Thursday, June 21, 2012

The beet goes on..........

I know, pretty silly, but life does go on and I am still hanging out in my head many times. It has only been 6 months and 5 days since my Mom died. I have come to an interesting conclusion regarding "stuff". It is mostly baggage. Why do I say this? When one is gone, the "things" that we loved are another's "quandry" when we are gone. I don't mean that my Mother's "things" weren't appreciated. Those who read my other blog (Turnabout is Fair Play) know how hard it was for me to clean the room that was hers.
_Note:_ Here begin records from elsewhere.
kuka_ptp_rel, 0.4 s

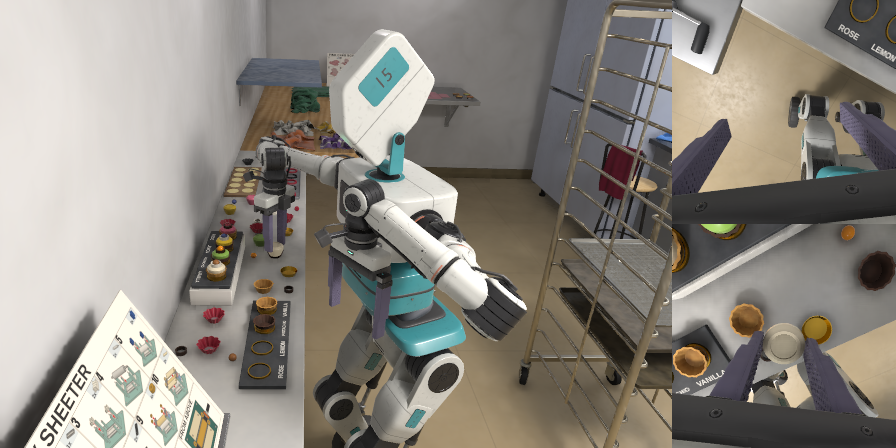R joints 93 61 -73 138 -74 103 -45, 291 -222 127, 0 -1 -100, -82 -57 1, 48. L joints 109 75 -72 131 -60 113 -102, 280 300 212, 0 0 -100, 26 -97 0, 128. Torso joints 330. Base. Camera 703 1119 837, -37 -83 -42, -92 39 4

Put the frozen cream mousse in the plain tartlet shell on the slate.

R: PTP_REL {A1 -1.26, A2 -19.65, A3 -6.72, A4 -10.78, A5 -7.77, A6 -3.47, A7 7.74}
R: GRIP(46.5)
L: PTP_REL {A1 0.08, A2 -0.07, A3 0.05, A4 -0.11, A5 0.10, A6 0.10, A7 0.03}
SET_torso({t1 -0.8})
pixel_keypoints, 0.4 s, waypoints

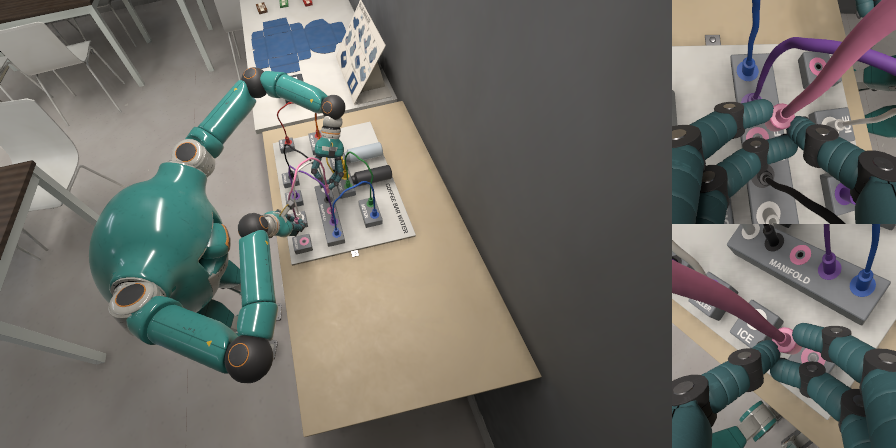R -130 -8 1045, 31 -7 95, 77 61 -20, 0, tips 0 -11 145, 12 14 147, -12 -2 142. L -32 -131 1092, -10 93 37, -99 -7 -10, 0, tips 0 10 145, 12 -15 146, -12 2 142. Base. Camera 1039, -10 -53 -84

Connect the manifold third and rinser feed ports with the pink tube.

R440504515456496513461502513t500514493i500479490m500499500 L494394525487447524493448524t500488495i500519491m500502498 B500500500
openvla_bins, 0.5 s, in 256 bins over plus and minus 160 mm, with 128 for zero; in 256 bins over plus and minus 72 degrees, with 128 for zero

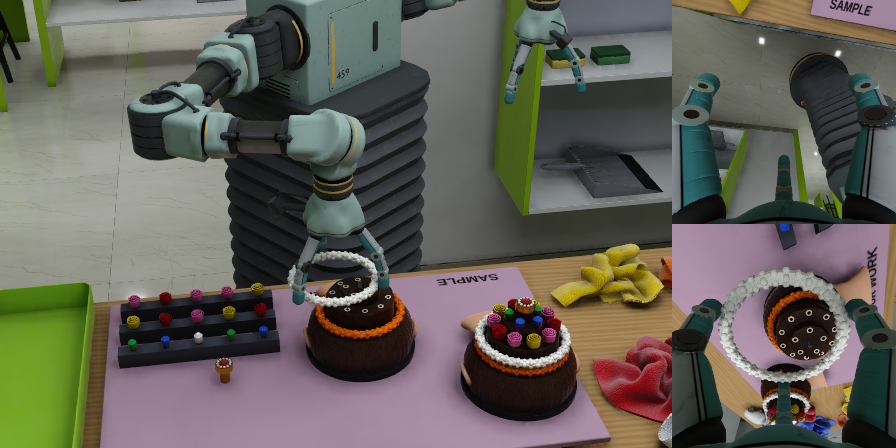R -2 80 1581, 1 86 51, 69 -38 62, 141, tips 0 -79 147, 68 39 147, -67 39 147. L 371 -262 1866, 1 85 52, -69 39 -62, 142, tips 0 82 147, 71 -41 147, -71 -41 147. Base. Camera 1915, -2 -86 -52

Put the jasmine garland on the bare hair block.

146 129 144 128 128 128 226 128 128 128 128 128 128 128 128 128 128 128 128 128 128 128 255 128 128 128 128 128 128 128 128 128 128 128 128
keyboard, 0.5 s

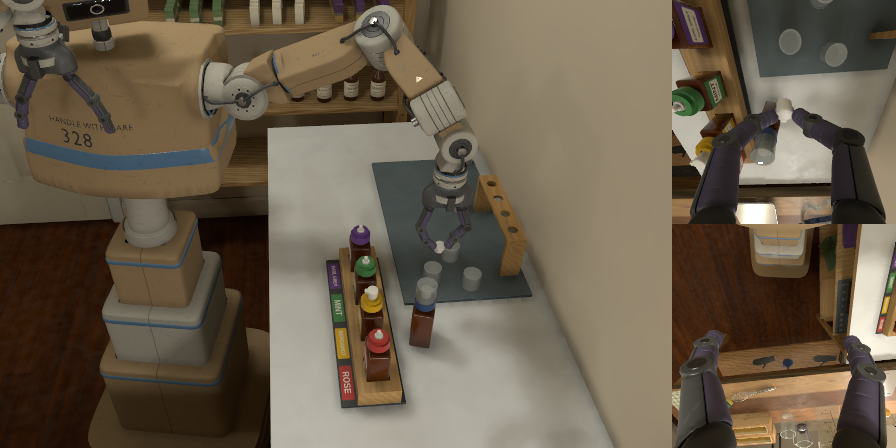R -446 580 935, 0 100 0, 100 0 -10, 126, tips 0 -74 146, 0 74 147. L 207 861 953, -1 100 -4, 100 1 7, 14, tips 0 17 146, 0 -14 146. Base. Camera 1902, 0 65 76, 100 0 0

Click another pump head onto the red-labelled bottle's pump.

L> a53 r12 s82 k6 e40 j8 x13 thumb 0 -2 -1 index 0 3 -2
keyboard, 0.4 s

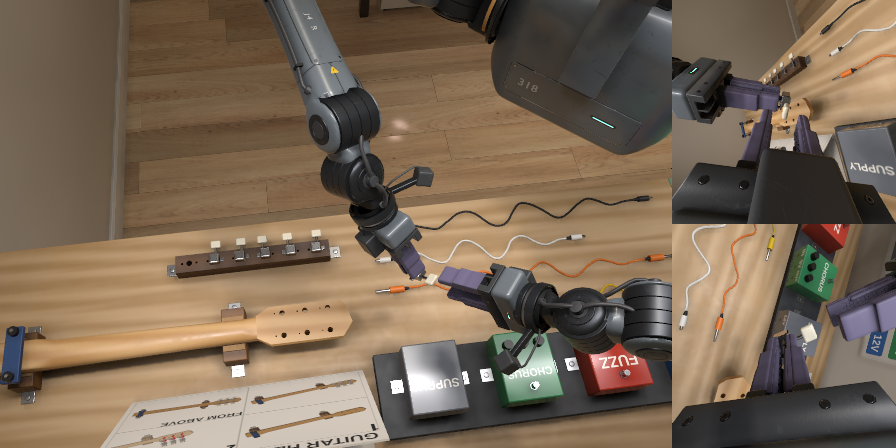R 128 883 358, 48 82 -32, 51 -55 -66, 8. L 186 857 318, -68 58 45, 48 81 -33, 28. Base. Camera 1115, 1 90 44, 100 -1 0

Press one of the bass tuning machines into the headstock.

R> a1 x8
Other family members chose pieces that were important and meaningful to them. Now I have things that I truely do not know what to do with, but feel guilty parting with because they were so important to my Mother. For example, her Mother's chair, which she says was specially made for her because she was so small. Her Father's desk, which is a dark wood upright with a drop front. It was not a desk that he brought from his original home, but bought later. She kept it when he passed and it was important to her, none of these fit into my home but I don't want to get rid of them. Lets not even go into the Swarovski crystal pieces that are in small display cases in her room. I find myself really cleaning out all kinds of my own things. I don't want my children to have say "I know she loved this, but what do we do with it." I can't imagine making any moves at my age with the amount of stuff that we have... and I guess the best part of that is: I don't have to do anything today. That is a relief. I am now leaving the danger zone of my mind.